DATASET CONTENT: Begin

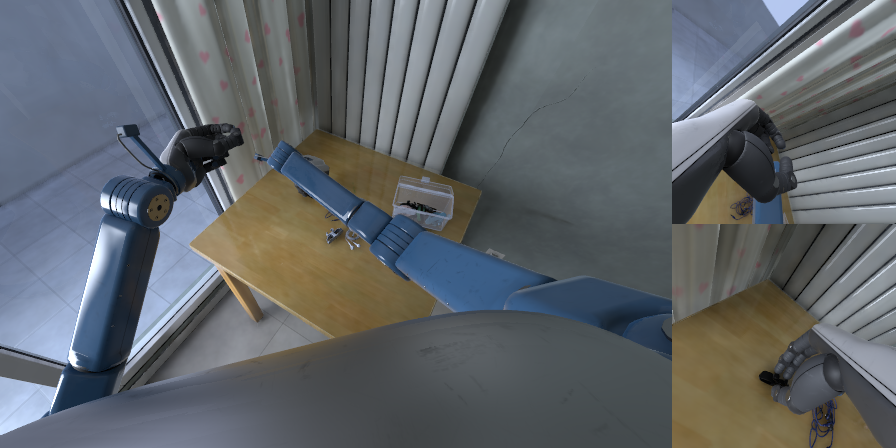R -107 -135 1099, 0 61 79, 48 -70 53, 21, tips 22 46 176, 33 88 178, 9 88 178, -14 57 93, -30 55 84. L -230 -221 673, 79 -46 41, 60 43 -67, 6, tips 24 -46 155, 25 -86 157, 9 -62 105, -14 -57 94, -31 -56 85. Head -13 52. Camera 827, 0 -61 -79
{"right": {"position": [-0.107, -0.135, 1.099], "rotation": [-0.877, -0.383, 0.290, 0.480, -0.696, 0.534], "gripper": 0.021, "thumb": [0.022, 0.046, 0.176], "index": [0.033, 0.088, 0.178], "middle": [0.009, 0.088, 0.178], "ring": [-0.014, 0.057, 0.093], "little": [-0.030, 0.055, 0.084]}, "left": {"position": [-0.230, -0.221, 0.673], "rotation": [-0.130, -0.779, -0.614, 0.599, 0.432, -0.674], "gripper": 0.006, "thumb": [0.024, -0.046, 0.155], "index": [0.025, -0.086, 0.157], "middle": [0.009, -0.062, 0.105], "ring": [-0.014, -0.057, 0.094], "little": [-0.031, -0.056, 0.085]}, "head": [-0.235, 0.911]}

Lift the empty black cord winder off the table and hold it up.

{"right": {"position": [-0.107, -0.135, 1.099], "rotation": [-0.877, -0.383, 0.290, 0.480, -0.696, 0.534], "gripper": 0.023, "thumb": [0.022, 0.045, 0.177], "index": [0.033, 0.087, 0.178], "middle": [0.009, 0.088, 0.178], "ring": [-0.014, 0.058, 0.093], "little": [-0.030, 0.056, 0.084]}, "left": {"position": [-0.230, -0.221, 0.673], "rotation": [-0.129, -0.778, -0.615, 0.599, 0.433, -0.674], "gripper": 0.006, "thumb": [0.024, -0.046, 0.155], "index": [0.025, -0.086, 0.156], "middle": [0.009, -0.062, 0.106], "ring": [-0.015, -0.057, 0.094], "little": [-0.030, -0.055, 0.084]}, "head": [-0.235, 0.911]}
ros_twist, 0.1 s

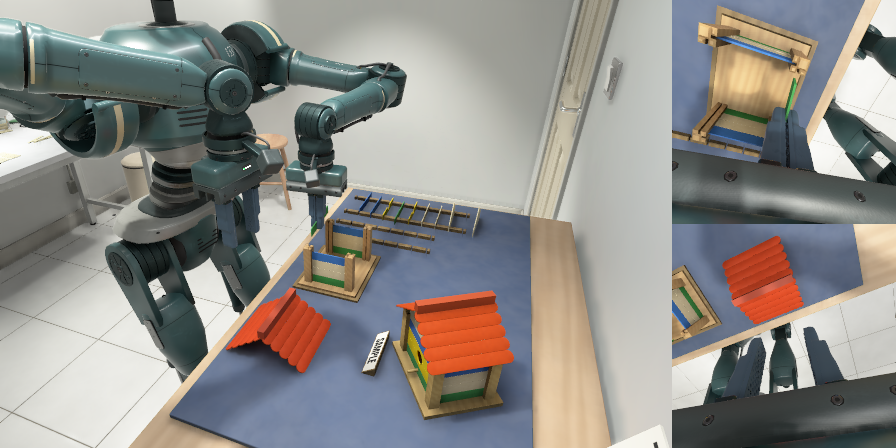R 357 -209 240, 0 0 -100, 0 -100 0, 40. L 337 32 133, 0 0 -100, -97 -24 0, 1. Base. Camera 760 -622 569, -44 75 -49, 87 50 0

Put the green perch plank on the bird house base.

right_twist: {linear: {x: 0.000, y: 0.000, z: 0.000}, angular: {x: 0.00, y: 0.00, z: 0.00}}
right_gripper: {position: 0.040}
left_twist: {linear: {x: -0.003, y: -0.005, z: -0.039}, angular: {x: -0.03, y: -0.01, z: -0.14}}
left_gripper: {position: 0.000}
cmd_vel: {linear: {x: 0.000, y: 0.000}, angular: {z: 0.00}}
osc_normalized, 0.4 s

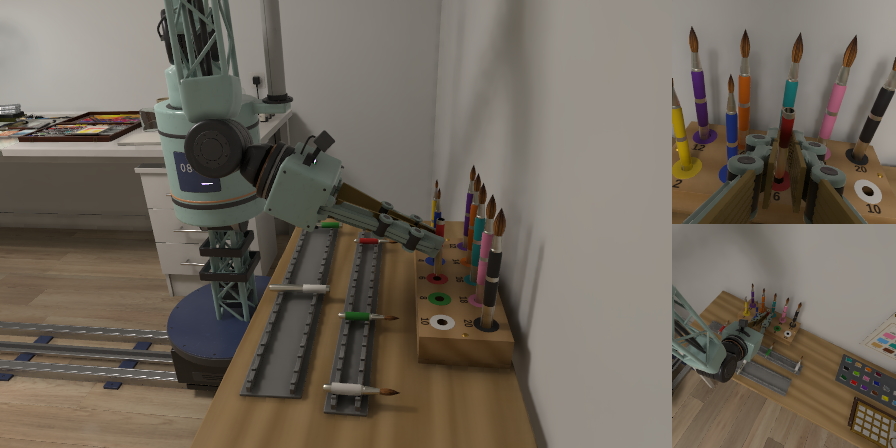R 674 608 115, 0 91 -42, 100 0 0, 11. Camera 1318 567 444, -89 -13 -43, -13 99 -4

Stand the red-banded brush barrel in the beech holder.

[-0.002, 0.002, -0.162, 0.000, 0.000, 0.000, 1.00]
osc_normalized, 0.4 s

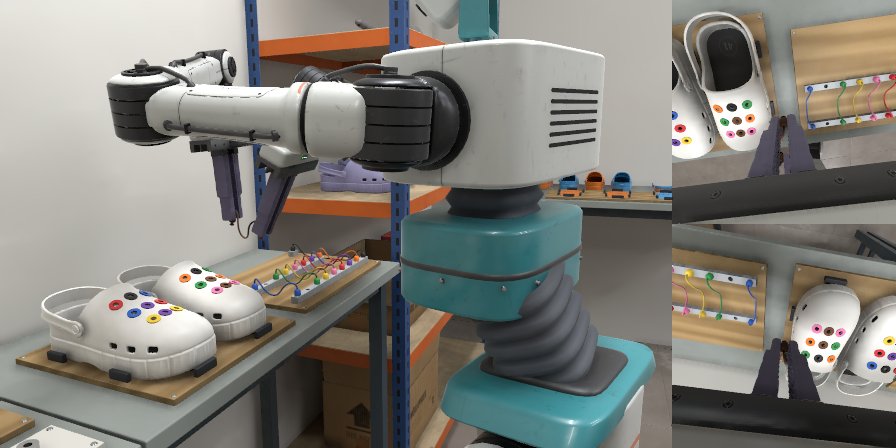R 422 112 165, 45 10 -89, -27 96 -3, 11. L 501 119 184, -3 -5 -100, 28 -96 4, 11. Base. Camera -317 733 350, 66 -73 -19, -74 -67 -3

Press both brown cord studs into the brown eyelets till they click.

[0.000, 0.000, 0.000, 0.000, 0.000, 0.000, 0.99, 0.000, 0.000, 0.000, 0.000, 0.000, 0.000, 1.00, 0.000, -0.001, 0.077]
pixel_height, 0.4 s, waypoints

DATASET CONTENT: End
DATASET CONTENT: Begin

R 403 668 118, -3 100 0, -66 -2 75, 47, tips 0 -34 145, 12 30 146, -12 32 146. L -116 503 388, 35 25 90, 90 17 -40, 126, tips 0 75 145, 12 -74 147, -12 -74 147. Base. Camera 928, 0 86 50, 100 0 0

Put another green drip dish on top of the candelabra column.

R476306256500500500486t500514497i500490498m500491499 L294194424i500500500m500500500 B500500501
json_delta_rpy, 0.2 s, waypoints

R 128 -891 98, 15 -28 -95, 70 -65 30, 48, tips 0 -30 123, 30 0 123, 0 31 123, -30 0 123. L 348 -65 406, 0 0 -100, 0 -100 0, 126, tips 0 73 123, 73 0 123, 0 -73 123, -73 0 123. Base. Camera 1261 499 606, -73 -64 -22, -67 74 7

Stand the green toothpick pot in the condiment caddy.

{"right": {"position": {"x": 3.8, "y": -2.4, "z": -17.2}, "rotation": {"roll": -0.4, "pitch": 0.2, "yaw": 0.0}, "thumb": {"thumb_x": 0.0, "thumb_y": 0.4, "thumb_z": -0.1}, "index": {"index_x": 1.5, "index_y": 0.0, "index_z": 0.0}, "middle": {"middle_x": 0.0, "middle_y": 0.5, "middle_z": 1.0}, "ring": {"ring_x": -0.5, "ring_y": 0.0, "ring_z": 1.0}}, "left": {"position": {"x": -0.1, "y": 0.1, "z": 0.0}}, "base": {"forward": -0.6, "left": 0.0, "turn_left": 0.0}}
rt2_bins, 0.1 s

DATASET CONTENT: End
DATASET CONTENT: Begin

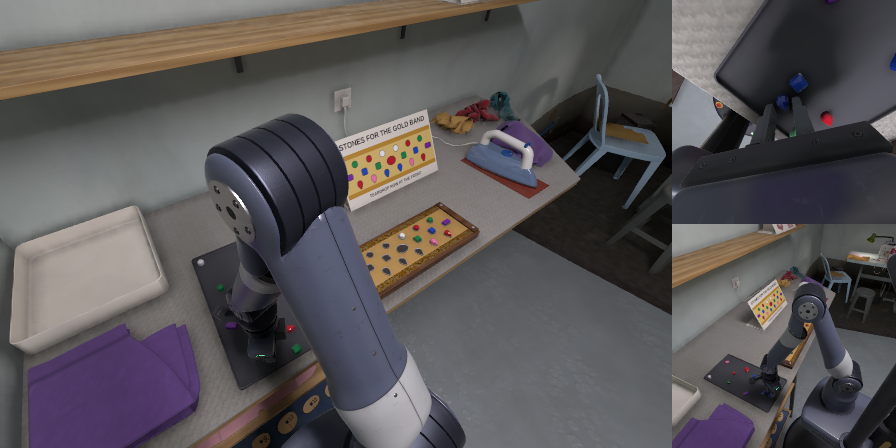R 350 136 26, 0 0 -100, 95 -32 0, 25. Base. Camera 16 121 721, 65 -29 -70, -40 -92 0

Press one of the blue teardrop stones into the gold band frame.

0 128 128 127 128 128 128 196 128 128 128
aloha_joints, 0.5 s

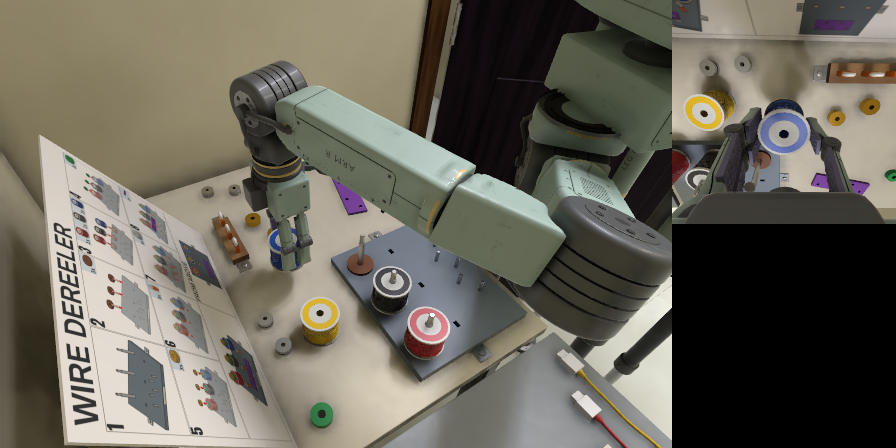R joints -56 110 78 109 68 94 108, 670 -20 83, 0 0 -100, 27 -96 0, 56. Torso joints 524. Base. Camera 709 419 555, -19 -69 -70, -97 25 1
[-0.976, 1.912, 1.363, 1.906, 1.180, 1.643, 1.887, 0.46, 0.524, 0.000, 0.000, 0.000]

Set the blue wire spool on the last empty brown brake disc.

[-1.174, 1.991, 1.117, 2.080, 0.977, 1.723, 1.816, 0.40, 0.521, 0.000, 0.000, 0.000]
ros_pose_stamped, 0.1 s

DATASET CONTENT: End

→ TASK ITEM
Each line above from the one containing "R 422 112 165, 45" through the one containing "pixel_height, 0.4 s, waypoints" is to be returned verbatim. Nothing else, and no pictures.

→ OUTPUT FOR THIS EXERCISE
R 422 112 165, 45 10 -89, -27 96 -3, 11. L 501 119 184, -3 -5 -100, 28 -96 4, 11. Base. Camera -317 733 350, 66 -73 -19, -74 -67 -3

Press both brown cord studs into the brown eyelets till they click.

[0.000, 0.000, 0.000, 0.000, 0.000, 0.000, 0.99, 0.000, 0.000, 0.000, 0.000, 0.000, 0.000, 1.00, 0.000, -0.001, 0.077]
pixel_height, 0.4 s, waypoints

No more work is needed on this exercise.